Einstein’s Monsters by Martin Amis

The boy stood there, against a swirl of stars, his body still marked by the claws and the flames. She reached up to touch the tears in his human eyes.

“John,” she said.

His arms were strong and warlike as he turned and led her into the cool night. They stood together on the hilltop and gazed down at their new world.

THE IMMORTALS

It’s quite a prospect. Soon the people will all be gone and I will be alone forever. The human beings around here are in very bad shape, what with the solar radiation, the immunity problem, the rat-and-roach diet, and so on. They are the last; but they can’t last (though try telling them that). Here they come again, staggering out to watch the hell of sunset. They all suffer from diseases and delusions. They all believe that they are … But let the poor bastards be. Now I feel free to bare my secret. I am the Immortal.

Already I have been around for an incredibly long time. If time is money, then I am the last of the big spenders. And you know, when you’ve been around for as long as I have, the diurnal scale, this twenty-four-hour number, can really start to get you down. I tried for a grander scheme of things. And I had my successes. I once stayed awake for seven years on end. Not even a nap. Boy, was I bushed. On the other hand, when I was ill in Mongolia that time, I sacked out for a whole decade. At a loose end, cooling my heels in a Saharan oasis, for eighteen months I picked my nose. On one occasion—when there was nobody around—I teased out a lone handjob for an entire summer. Even the unchanging crocodiles envied my baths in the timeless, in the time-mottled rivers. Frankly, there wasn’t much else to do. But in the end I ceased these experiments and tamely joined the night-day shuttle. I seemed to need my sleep. I seemed to need to do the things that people seemed to need to do. Clip my nails. Report to the can and the shaving basin. Get a haircut. All these distractions. No wonder I never got anything done.

I was born, or I appeared or materialized or beamed down, near the city of Kampala, Uganda, in Africa. Of course, Kampala wasn’t there yet, and neither was Uganda. Neither was Africa, come to think of it, because in those days the land masses were all conjoined. (I had to wait until the twentieth century to check a lot of this stuff out.) I think I must have been a dud god or something; conceivably I came from another planet which ticked to a different clock. Anyway I never amounted to much.
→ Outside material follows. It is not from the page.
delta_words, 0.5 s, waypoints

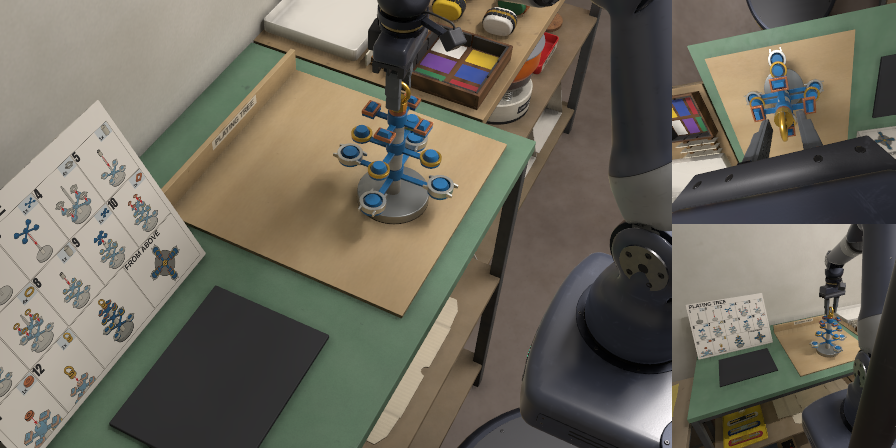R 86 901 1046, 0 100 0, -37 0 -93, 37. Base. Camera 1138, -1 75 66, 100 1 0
My life, though long, has been largely feckless. I had to hold my horses for quite a while before there were any human beings to hang out with. The world was still cooling. I sat through geology, waiting for biology. I used to croon over those little warm ponds where space-seeded life began. Yes, I was there, cheering you on from the touchline. For my instincts were gregarious, and I felt terribly lonely. And hungry.

Then plants showed up, which made a nice change, and certain crude lines of animal. After a while I twigged and went carnivorous. Partly out of self-defense I became a prodigious hunter. (It was hardly a matter of survival, but nobody likes being sniffed and clawed and chomped at the whole time.) There wasn’t an animal they could dream up that I couldn’t kill. 1 kept pets, too. It was a healthy kind of outdoors life, I suppose, but not very stimulating. I yearned for . . . for reciprocation. If I thought the Permian age was the pits it was only because I hadn’t yet lived through the Triassic. I can’t tell you how dull it all was. And then, before I knew it—this would have been about 6,000,000 b.c.—the first (unofficial) Ice Age, and we all had to start again, more or less from scratch. The Ice Ages, I admit, were considerable blows to my morale. You could tell when one was coming: there’d be some kind of cosmic lightshow, then, more often than not, a shitstorm of moronic impacts; then dust, and pretty sunsets; then darkness. They happened regularly, every seventy thousand years, on the dot. You could set your watch by them. The first Ice Age took out the dinosaurs, or so the theory goes. I know different. They could have made it, if they’d tightened their belts and behaved sensibly. The tropics were a little stifling and gloomy, true, but perfectly habitable. No, the dinosaurs had it coming: a very bad crowd. Those lost-world adventure movies got the dinosaurs dead right. Incredibly stupid, incredibly touchy—and incredibly big. And always brawling. The place was like a whaling yard. I was onto fire by then, of course, and so I ate well. It was burgers every night.